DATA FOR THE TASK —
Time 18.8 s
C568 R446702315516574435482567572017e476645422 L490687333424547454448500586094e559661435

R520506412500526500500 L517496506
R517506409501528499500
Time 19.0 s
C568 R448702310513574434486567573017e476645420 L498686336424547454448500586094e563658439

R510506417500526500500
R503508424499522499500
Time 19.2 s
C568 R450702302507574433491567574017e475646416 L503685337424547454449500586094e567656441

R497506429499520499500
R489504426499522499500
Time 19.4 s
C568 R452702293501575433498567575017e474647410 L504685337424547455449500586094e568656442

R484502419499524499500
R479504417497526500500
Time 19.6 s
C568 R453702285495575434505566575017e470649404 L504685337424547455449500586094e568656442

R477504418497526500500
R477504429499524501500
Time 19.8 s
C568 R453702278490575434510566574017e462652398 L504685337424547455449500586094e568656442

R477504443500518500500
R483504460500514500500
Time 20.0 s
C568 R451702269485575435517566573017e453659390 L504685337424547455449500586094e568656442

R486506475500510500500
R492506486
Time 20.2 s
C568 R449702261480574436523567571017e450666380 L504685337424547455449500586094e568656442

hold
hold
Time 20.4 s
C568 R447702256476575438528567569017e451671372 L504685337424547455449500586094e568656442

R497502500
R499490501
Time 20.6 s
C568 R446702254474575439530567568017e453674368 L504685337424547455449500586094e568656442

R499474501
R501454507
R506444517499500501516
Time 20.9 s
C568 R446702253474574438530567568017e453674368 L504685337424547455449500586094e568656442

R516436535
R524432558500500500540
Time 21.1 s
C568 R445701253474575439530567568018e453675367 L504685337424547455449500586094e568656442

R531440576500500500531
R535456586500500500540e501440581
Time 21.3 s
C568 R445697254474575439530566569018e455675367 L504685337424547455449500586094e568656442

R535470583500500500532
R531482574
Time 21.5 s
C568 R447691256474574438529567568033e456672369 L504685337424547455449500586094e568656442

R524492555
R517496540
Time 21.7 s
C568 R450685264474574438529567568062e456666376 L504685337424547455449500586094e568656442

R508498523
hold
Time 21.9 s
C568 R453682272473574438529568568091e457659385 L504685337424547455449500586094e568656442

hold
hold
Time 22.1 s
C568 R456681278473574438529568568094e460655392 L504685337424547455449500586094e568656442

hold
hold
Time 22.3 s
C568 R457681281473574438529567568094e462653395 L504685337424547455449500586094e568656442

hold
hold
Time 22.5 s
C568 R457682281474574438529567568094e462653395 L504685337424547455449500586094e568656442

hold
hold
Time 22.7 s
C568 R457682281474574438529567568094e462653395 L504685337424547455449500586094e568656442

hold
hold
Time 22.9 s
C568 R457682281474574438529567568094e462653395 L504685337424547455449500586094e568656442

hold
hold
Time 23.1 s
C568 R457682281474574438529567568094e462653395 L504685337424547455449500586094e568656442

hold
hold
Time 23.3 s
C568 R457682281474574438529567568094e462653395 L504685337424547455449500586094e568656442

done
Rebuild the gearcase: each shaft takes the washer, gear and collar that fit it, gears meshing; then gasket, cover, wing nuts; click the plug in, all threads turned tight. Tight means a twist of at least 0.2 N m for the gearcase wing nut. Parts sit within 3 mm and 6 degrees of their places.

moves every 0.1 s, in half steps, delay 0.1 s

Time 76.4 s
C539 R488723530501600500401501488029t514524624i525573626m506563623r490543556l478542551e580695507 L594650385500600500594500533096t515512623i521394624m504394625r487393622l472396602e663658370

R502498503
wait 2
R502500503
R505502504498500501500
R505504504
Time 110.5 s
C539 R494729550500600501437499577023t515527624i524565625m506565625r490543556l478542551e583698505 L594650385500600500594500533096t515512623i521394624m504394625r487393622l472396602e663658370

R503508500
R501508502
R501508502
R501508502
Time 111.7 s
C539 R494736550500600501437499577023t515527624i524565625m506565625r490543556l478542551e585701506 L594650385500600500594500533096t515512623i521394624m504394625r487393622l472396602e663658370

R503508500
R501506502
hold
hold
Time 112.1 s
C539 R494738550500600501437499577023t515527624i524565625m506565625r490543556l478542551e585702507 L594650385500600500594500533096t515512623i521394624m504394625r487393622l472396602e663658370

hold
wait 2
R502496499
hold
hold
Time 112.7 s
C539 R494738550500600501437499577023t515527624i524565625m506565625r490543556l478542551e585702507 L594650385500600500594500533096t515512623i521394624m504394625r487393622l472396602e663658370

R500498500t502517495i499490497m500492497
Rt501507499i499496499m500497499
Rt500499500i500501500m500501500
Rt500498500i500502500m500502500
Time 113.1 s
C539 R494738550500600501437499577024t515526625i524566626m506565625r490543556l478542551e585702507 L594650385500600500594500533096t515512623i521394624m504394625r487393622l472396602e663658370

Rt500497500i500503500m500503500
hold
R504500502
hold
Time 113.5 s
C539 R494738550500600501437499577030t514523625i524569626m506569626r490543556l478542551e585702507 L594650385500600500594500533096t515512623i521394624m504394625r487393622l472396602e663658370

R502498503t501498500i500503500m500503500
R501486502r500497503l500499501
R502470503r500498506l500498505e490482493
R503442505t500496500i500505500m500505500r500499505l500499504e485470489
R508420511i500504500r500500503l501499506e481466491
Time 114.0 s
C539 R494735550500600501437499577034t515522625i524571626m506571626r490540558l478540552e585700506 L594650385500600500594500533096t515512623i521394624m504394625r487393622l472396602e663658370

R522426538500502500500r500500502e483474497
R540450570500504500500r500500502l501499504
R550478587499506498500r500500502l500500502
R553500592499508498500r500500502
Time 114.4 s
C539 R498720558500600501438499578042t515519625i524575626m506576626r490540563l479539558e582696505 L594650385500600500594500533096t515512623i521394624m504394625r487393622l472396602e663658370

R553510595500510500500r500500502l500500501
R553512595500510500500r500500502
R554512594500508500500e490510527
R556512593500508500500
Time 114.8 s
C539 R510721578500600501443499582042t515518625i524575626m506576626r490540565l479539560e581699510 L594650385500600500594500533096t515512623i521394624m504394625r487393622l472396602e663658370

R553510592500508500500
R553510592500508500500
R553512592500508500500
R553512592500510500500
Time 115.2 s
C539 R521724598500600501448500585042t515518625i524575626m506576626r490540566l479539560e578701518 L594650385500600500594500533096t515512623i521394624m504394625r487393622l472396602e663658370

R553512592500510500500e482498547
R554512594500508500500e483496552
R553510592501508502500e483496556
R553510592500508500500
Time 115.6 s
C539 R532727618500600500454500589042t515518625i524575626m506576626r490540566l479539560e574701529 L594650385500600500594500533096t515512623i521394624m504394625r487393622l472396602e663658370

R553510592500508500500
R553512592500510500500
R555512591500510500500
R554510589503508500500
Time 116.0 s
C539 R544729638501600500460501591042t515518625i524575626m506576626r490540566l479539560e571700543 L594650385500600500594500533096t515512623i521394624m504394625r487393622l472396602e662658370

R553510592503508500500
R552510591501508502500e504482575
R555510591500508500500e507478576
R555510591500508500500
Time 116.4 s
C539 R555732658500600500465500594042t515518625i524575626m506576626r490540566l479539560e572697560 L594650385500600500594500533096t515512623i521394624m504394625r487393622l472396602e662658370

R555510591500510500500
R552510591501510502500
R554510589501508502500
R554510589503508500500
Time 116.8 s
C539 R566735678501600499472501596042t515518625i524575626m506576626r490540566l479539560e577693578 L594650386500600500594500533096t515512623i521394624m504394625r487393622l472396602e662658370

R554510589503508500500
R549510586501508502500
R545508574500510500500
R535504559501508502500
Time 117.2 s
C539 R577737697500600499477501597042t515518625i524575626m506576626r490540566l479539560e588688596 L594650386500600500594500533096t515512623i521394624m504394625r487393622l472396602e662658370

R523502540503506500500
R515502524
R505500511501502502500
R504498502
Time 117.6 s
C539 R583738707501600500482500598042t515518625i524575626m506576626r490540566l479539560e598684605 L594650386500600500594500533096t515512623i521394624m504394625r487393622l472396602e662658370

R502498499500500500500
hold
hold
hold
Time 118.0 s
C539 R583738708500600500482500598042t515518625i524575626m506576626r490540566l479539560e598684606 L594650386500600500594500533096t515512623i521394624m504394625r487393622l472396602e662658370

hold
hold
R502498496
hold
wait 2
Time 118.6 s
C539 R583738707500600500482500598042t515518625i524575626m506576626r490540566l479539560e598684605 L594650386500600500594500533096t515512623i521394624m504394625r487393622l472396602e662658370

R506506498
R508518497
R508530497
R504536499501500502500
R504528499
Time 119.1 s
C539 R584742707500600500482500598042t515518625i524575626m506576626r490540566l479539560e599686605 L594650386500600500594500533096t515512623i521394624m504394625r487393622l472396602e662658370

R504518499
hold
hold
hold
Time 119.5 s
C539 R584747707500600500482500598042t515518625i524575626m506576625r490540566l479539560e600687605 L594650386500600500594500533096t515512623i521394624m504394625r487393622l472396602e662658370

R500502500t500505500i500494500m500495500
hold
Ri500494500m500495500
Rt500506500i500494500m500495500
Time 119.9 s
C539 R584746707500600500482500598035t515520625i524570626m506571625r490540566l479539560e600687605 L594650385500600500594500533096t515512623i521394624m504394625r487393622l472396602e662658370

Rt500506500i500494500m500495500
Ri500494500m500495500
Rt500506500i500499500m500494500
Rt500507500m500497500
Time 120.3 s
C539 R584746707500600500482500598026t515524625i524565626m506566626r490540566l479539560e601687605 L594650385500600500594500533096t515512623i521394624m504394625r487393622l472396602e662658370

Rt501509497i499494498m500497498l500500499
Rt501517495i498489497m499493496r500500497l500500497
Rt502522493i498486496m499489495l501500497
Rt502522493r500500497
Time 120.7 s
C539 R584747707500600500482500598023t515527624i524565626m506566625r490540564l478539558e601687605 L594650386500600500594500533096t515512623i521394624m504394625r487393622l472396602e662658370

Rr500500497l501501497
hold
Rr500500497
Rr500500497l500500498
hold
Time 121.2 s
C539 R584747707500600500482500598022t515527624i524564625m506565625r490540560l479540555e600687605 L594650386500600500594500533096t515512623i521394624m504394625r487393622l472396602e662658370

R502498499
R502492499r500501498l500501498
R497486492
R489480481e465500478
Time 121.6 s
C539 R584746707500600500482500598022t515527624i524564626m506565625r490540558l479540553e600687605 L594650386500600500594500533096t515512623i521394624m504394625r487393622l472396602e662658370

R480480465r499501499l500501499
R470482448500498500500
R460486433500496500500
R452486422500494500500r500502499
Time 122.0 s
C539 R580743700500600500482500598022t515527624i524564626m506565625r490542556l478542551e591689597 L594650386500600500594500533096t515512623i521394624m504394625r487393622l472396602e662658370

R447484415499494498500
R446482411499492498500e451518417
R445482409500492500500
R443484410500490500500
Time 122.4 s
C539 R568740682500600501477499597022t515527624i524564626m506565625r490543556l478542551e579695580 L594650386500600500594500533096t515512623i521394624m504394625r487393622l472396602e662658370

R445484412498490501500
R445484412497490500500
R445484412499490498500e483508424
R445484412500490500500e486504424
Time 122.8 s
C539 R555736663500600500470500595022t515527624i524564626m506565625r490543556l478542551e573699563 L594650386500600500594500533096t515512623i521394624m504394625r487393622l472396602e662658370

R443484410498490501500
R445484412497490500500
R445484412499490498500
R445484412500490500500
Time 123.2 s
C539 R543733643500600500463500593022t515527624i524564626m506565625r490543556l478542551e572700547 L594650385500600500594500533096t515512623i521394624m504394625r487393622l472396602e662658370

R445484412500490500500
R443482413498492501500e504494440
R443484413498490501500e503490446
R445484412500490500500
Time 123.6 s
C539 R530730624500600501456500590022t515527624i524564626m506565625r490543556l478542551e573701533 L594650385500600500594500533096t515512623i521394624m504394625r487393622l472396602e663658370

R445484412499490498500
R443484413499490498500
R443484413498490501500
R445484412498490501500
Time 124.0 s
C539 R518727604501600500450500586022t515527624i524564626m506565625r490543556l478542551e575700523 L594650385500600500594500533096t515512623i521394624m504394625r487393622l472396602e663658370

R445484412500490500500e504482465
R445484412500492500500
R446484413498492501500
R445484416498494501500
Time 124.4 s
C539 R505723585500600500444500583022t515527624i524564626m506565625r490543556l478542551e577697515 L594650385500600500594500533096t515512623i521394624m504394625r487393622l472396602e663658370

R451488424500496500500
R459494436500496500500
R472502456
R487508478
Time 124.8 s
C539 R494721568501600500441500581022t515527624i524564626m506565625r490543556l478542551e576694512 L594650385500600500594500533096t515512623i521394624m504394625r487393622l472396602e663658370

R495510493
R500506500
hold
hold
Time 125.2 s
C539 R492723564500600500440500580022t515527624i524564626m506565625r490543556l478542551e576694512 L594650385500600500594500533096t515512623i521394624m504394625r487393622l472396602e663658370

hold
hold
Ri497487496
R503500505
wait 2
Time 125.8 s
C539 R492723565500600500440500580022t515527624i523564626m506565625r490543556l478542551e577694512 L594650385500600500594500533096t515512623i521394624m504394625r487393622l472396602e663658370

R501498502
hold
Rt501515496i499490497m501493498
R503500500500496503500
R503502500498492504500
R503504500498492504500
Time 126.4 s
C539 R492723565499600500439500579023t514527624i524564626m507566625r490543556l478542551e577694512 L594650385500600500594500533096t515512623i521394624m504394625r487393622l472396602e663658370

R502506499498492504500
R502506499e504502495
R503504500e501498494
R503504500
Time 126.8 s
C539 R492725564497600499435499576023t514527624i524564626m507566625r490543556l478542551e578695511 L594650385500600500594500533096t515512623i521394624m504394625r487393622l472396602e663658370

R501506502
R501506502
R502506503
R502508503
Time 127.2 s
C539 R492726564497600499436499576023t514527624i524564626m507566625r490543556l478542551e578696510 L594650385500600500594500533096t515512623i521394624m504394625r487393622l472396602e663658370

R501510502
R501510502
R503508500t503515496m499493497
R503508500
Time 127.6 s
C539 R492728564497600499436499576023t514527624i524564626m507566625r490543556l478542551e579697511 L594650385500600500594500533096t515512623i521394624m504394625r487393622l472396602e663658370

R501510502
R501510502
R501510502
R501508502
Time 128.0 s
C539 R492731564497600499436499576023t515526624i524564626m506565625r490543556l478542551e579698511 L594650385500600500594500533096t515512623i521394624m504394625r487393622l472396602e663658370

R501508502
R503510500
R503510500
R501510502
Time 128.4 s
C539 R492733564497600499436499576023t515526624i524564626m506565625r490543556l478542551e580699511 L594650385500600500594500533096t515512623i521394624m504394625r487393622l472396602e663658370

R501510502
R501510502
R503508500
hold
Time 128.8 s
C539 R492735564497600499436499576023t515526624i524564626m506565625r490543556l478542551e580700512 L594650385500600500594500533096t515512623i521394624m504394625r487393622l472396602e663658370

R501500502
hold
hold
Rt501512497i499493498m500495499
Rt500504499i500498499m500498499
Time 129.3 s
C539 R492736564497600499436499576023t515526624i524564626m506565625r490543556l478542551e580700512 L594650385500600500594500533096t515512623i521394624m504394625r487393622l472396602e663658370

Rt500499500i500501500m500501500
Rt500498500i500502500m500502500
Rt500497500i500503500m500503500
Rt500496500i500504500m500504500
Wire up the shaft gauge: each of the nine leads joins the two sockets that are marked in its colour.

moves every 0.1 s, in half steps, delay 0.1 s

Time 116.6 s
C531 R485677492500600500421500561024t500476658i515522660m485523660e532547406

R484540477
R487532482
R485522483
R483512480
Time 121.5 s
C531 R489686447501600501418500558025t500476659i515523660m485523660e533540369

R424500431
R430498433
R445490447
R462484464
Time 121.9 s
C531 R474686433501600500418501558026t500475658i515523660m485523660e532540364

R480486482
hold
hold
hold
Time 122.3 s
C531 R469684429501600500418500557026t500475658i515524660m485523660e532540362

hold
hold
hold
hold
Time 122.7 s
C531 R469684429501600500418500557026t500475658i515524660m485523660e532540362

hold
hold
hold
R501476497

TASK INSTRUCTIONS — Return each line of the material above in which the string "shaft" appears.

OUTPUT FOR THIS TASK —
Rebuild the gearcase: each shaft takes the washer, gear and collar that fit it, gears meshing; then gasket, cover, wing nuts; click the plug in, all threads turned tight. Tight means a twist of at least 0.2 N m for the gearcase wing nut. Parts sit within 3 mm and 6 degrees of their places.
Wire up the shaft gauge: each of the nine leads joins the two sockets that are marked in its colour.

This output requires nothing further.